McGovern: Paolo has natural echoes of Kirby in his style, but since we decided to set our stories in the '70s, there would be no escaping Kirby's influence since it touched all corners of American comics (and often beyond). Kirby encoded the DNA of comic-book visuals, and to me Paolo represents the next evolution in that chain. Meanwhile he surpasses Kirby in certain areas: by the '70s Kirby had lost some of the subtleties of his film-noire, kid-gang work, and of the moody, atmospheric "Black Magic" period; Paolo retains all of this, for a fascinating mix of Kirby's dynamics, Gene Colan's nuances, and Paolo's own visionary design.
Comicus: How did you get in touch with Paolo Leandri?

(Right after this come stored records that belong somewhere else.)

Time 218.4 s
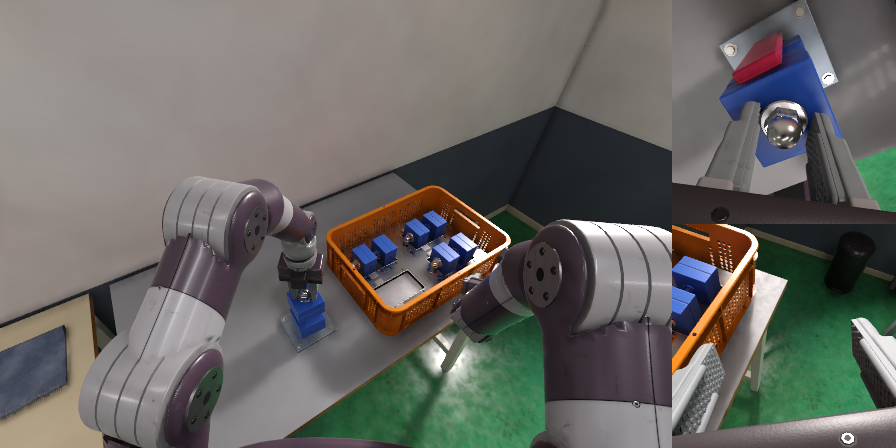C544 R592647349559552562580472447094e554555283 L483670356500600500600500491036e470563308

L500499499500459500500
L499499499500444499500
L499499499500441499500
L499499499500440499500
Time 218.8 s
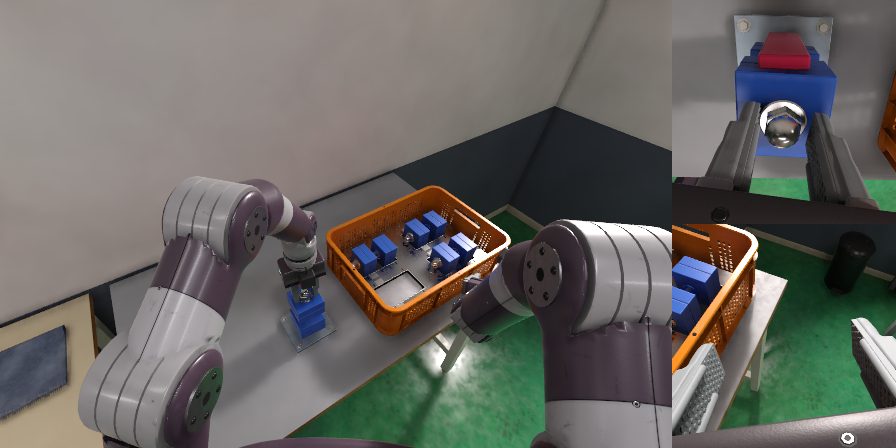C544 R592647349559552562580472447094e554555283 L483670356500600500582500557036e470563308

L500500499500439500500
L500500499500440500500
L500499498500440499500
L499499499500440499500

McGovern: It will scarcely be surprising given my answer above :-) -- he wrote to me at the Jack Kirby Collector magazine in the U.S. to show me some samples, and when I proposed a collaboration it was soon to seem as if the Muse had deposited one-half of several fascinating ideas in each of our heads, waiting for us to discover each other and put the puzzle together!
Comicus: How can Italian readers buy a copy of your book?
McGovern: Dr. Id, Psychologist of the Supernatural comes out on October 25, 2006 worldwide. It is available from Diamond Comic Distributors. You can tell your nearest shop that sells comics that the order code is AUG06 3403. Like in a pulp adventure yarn, finding comics can be a bit of a mystery and treasure-hunt, but this should work. We also welcome you to visit our website at www.doctoridcomic.com (which has some content in Italian, with more to come!), and to email us if you'd like to order a copy -- we will soon be able to sell them online, and will notify you when the "shop" is open. Like any self-respecting mystic, Dr. Id is approachable on a number of alternate planes!
Interview With Paolo Leandri:
Comicus: Your style is reminiscent of Jack Kirby but of more contemporary artists as well, like Keith Giffen or Marcos Martin. Do you acknowledge other influences? Does your work for Dr. Id come from any particular research you did for its '70s flavor?
Leandri: I can't say I did any particular research; the Silver Age of comics is somewhat rooted in my subconscious. So it all came out very naturally, very spontaneously.
My influences go back to Kirby but to Steve Ditko and Gene Colan as well, while non-comics influences include (not only) horror movies from the '60s, and then way back to the genre's origins.
What I like in these old masterworks is both the technical skill they display and the way they use a very functional "language," as opposed to today's trend of special and spectacular effects -- they were so good at creating something truly, straightforwardly popular and entertaining.
Among contemporary artists, my fave is Mike Mignola.
Comicus: Any other American projects after Dr. Id?
Leandri: I'll keep teaming up with Adam, a cultivated and brilliant writer who knows how to conjure up truly visionary images. We have two kinds of projects on the floor. Some start from a full script by Adam, with stories and characters by him. Others are about ideas of mine, and dialogue is added by Adam over my pencils. After that, a certain amount of interaction comes naturally. Dr. Id falls into the first category and he will hopefully be welcomed enough to give our other projects some momentum.